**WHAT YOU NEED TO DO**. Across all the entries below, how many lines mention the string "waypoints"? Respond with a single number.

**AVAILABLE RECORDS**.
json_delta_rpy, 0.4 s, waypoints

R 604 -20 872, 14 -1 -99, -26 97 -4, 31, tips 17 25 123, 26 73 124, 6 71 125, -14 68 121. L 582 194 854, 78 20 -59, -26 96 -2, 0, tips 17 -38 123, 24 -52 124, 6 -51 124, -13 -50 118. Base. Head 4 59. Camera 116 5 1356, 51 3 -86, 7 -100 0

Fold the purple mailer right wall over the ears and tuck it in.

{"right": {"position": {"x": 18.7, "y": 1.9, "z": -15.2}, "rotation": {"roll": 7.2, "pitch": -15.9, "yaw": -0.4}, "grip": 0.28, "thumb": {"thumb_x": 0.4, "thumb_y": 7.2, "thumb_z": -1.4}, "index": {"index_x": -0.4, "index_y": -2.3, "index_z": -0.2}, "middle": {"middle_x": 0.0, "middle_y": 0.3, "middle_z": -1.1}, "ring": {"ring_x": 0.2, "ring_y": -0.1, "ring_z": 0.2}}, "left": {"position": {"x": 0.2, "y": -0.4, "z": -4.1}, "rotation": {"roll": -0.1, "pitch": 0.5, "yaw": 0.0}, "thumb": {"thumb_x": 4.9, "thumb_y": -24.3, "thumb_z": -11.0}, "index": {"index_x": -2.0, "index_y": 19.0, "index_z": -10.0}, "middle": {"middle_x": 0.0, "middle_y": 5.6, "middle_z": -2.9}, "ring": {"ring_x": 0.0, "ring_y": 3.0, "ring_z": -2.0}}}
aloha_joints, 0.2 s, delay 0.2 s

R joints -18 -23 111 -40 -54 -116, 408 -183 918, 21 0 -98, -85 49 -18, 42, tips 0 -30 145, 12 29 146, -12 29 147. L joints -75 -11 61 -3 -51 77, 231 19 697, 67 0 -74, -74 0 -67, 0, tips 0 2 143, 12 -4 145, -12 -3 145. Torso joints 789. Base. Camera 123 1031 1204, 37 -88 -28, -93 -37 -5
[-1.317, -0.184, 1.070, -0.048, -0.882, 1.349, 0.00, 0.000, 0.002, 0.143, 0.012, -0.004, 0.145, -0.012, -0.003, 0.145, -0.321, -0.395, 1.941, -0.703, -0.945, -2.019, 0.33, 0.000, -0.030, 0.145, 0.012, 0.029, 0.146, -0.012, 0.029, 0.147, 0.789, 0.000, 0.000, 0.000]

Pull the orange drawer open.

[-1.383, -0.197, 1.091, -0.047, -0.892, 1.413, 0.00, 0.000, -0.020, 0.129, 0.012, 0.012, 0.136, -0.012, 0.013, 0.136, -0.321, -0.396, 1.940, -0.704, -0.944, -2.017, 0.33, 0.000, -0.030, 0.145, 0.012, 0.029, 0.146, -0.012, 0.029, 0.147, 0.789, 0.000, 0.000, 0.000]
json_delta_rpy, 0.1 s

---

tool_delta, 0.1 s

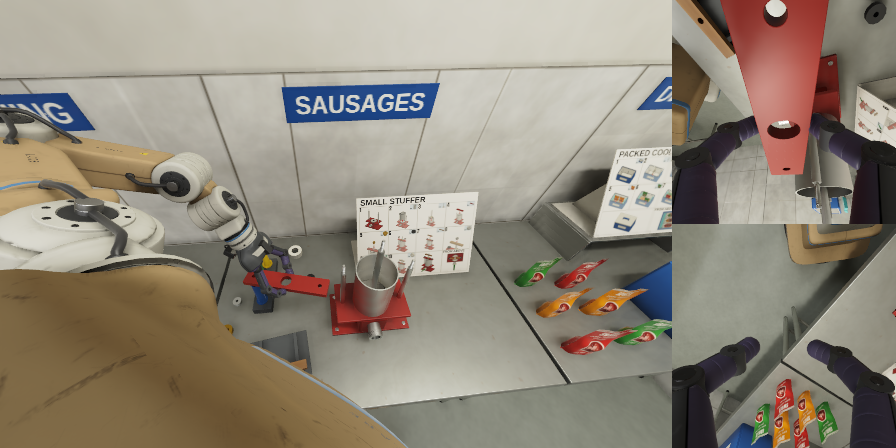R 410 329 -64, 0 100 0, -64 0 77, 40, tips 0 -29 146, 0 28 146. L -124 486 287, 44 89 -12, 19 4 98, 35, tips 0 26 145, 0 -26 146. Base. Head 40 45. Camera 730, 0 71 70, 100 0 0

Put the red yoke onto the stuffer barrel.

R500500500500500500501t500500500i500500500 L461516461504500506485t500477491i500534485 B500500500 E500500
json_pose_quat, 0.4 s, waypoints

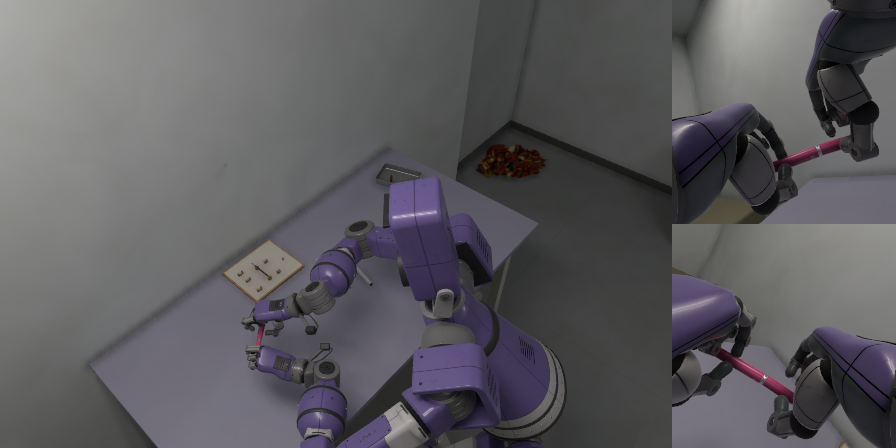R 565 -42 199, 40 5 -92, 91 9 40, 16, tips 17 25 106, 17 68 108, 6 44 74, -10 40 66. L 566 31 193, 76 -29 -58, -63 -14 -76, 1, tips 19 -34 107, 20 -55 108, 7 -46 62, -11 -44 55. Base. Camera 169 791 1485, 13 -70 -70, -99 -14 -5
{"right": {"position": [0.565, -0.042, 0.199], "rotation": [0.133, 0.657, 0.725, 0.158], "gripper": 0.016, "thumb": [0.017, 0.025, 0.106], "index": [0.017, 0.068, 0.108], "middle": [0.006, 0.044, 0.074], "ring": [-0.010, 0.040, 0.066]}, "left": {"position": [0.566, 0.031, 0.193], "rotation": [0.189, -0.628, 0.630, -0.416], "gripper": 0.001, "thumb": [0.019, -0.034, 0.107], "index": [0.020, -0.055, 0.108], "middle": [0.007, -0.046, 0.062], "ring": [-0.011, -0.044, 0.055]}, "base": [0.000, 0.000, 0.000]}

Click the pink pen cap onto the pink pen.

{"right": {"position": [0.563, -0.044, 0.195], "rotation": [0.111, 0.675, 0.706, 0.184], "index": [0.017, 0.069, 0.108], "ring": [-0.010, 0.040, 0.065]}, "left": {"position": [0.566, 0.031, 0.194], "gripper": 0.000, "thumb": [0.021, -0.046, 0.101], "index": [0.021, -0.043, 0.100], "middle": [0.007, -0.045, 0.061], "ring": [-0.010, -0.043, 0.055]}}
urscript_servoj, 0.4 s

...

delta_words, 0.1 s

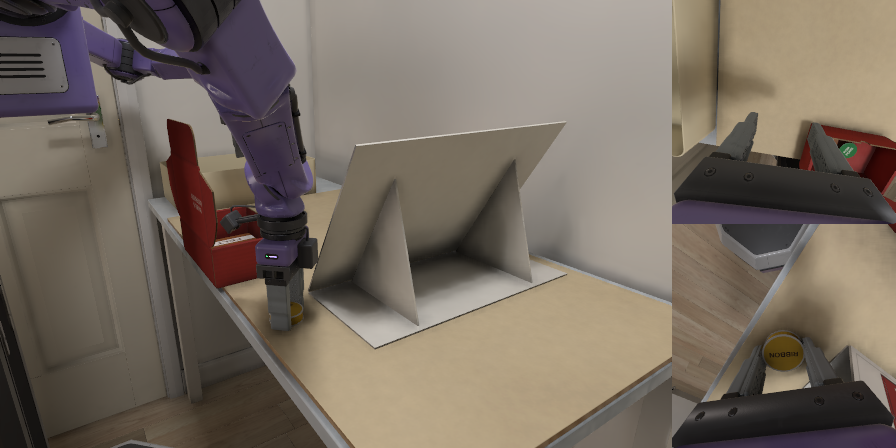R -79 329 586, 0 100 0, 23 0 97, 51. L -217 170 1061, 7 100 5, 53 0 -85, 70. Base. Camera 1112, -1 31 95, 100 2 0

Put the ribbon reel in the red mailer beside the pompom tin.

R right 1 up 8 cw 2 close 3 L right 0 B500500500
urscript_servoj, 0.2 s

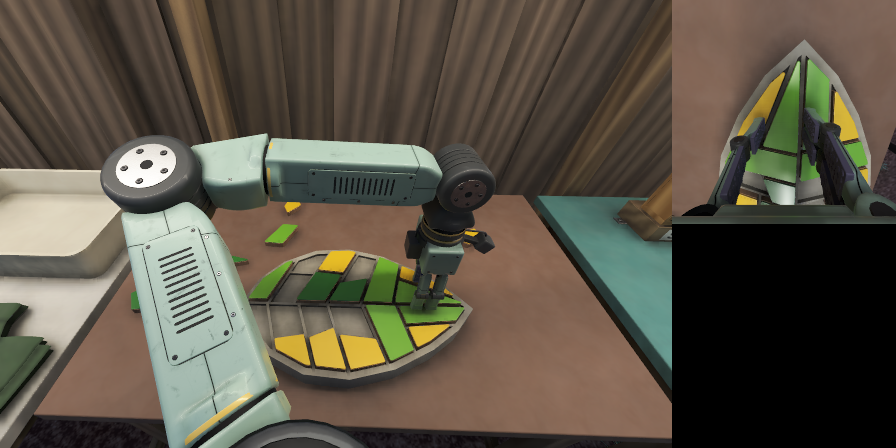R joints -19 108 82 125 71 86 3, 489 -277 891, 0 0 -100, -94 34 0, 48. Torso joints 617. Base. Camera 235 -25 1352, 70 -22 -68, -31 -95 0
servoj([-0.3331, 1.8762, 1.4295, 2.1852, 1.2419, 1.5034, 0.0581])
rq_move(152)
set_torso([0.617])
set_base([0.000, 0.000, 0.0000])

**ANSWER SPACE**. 2